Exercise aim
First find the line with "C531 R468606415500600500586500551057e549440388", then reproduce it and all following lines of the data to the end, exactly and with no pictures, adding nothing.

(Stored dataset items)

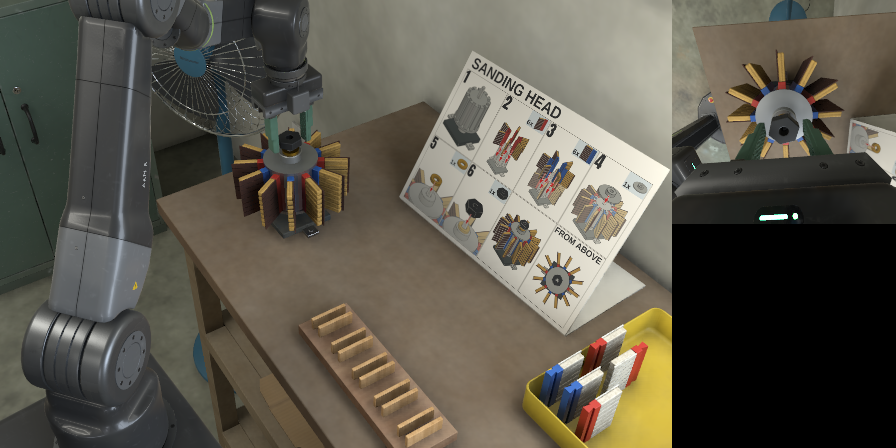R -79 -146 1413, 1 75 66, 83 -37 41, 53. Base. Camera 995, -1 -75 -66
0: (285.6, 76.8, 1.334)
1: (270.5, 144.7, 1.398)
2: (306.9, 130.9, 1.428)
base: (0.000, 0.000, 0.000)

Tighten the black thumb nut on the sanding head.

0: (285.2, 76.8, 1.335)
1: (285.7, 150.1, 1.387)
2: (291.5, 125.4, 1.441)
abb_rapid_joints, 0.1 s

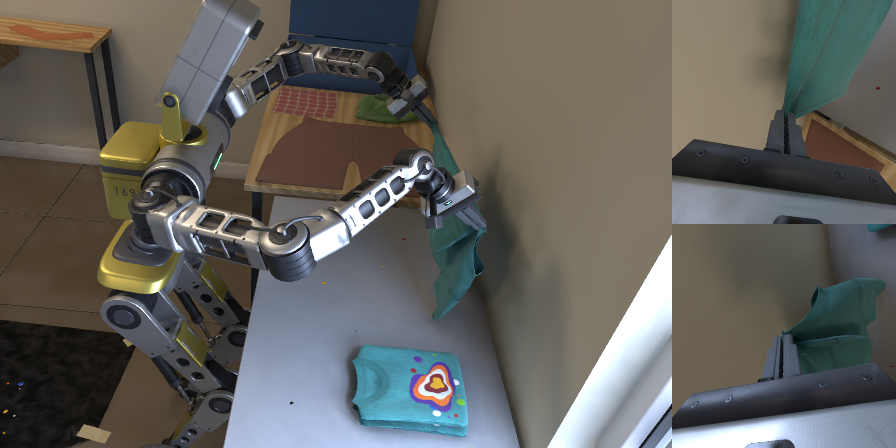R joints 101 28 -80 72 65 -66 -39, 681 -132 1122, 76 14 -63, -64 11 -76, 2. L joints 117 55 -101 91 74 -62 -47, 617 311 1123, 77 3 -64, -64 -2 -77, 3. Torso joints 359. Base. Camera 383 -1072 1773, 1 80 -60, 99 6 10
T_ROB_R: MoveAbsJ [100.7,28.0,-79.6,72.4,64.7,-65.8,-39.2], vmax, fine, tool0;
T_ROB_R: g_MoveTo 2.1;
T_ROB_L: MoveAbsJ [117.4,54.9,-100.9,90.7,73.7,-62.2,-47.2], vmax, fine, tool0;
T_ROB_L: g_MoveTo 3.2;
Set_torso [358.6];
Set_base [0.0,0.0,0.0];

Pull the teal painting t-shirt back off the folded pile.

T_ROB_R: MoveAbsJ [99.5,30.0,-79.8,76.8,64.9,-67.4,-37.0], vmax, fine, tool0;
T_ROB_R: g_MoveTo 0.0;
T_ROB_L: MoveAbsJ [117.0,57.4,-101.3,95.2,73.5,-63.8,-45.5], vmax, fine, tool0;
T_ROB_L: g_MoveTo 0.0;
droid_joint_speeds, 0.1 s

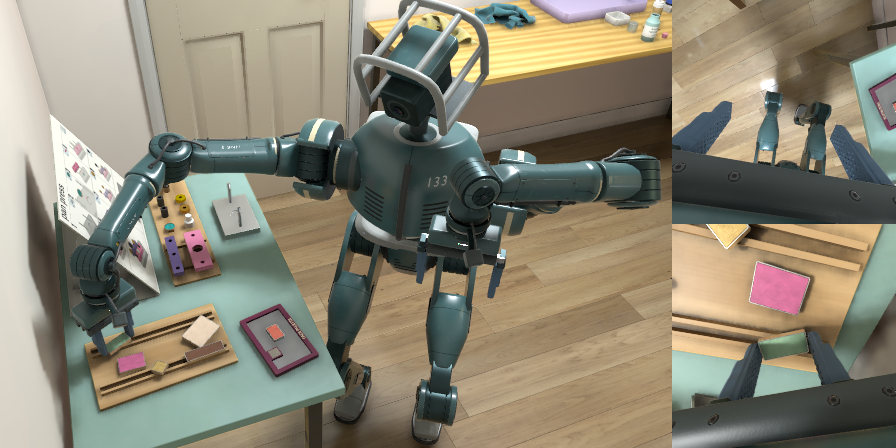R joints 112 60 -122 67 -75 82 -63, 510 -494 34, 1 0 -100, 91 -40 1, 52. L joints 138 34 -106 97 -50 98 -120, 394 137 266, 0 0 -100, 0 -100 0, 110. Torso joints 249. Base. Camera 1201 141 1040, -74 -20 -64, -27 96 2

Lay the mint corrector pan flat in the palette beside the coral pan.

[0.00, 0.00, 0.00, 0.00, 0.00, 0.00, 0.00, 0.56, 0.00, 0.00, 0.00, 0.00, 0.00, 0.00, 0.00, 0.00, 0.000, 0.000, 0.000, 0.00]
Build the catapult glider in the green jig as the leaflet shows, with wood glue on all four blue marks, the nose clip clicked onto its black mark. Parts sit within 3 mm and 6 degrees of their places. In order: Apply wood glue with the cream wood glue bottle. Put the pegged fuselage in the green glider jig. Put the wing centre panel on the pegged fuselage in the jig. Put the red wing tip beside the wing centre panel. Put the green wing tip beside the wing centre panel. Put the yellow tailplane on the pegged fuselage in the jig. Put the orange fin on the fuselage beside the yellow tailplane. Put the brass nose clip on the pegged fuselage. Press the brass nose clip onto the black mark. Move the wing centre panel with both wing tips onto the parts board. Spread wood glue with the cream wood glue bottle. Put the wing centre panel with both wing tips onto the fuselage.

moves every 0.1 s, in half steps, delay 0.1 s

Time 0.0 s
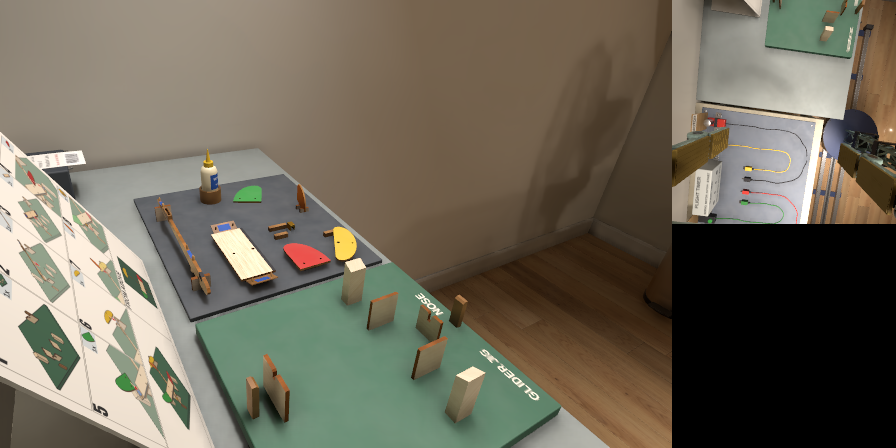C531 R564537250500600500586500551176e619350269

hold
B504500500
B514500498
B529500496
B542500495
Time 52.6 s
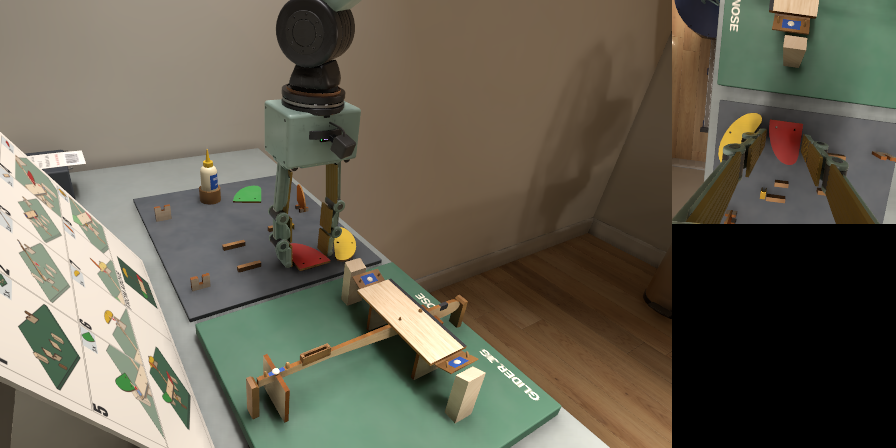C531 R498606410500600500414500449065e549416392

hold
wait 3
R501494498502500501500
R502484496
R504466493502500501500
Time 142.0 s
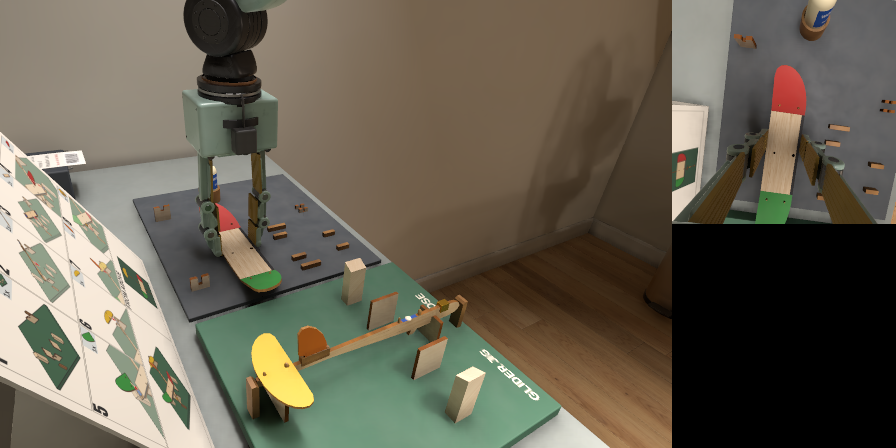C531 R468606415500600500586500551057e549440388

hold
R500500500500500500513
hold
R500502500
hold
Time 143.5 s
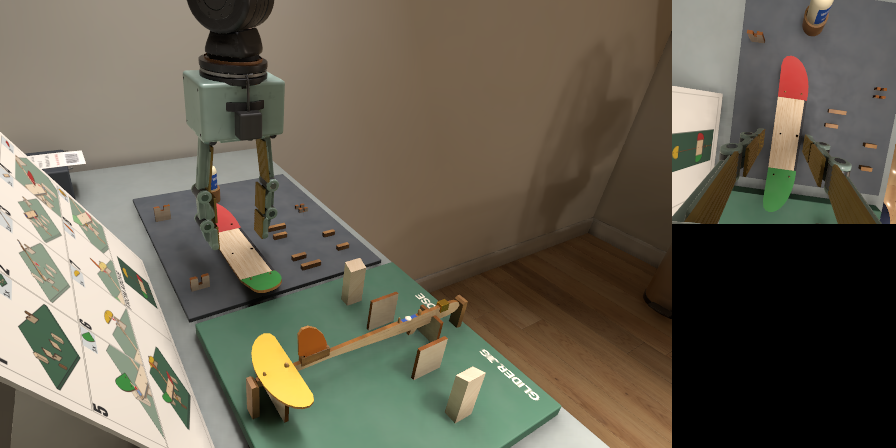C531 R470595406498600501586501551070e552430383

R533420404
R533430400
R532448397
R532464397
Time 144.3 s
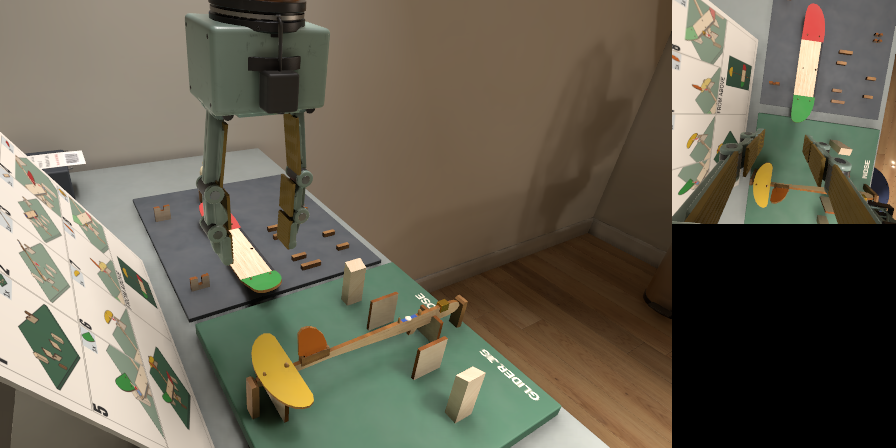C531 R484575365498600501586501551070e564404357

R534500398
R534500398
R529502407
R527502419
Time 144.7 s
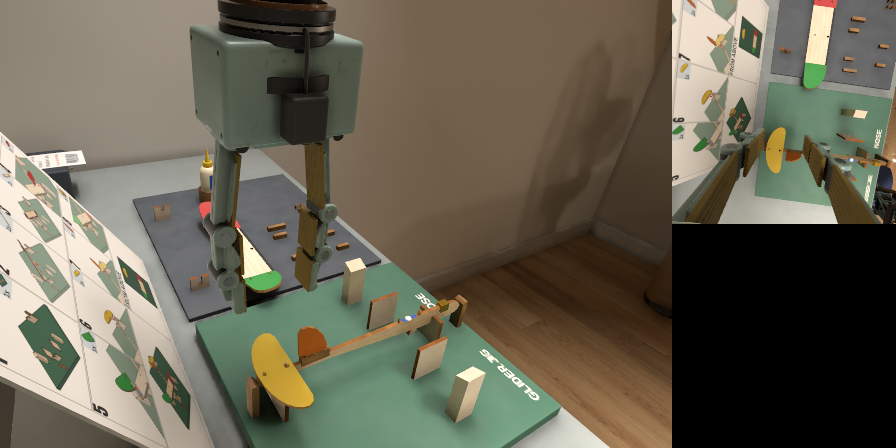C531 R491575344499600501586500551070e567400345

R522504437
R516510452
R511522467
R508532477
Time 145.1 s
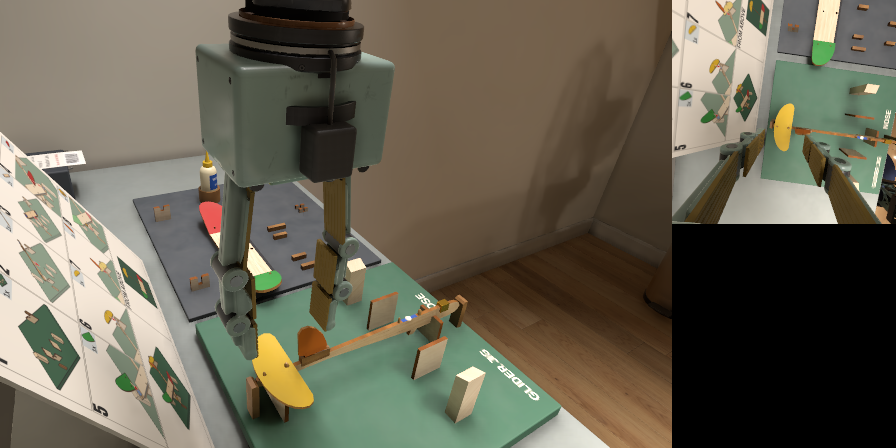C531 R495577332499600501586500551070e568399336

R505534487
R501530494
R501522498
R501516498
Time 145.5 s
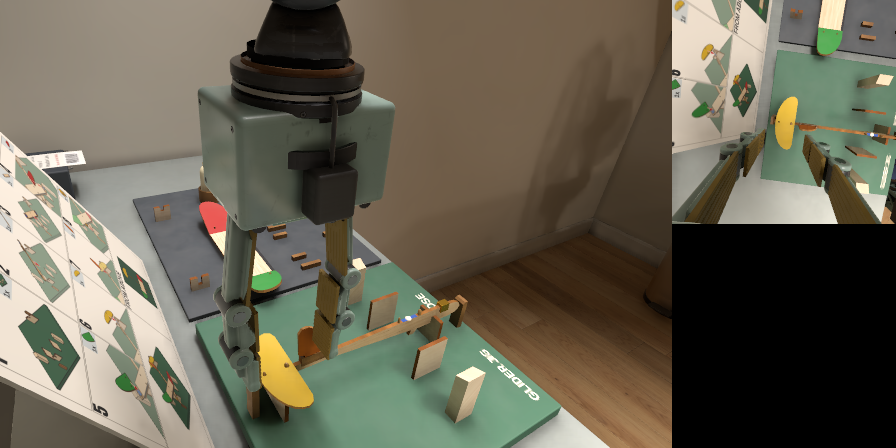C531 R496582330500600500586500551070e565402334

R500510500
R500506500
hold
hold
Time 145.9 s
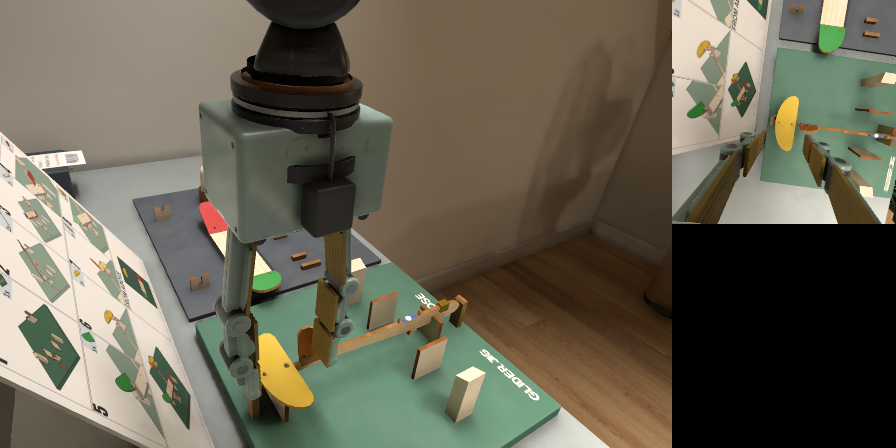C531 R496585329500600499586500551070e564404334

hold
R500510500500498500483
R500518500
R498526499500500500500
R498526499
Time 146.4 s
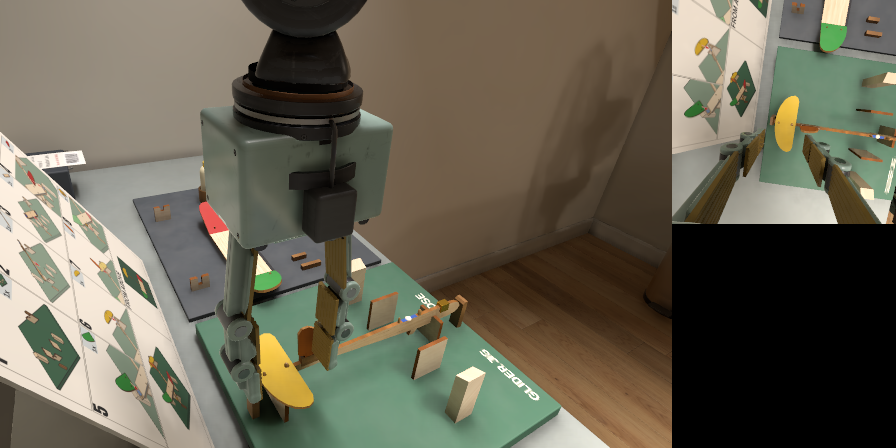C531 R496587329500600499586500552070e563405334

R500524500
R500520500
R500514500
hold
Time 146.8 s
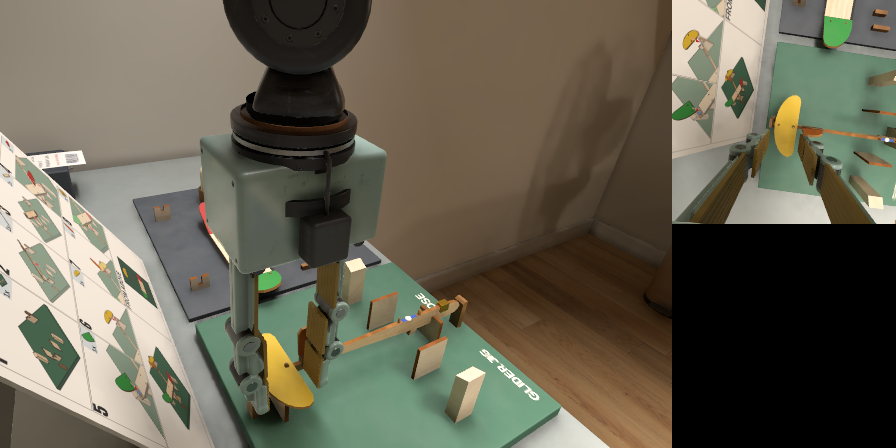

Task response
C531 R468606415500600500586500551057e549440388

hold
R500500500500500500513
hold
R500502500
hold
Time 143.5 s
C531 R470595406498600501586501551070e552430383

R533420404
R533430400
R532448397
R532464397
Time 144.3 s
C531 R484575365498600501586501551070e564404357

R534500398
R534500398
R529502407
R527502419
Time 144.7 s
C531 R491575344499600501586500551070e567400345

R522504437
R516510452
R511522467
R508532477
Time 145.1 s
C531 R495577332499600501586500551070e568399336

R505534487
R501530494
R501522498
R501516498
Time 145.5 s
C531 R496582330500600500586500551070e565402334

R500510500
R500506500
hold
hold
Time 145.9 s
C531 R496585329500600499586500551070e564404334

hold
R500510500500498500483
R500518500
R498526499500500500500
R498526499
Time 146.4 s
C531 R496587329500600499586500552070e563405334

R500524500
R500520500
R500514500
hold
Time 146.8 s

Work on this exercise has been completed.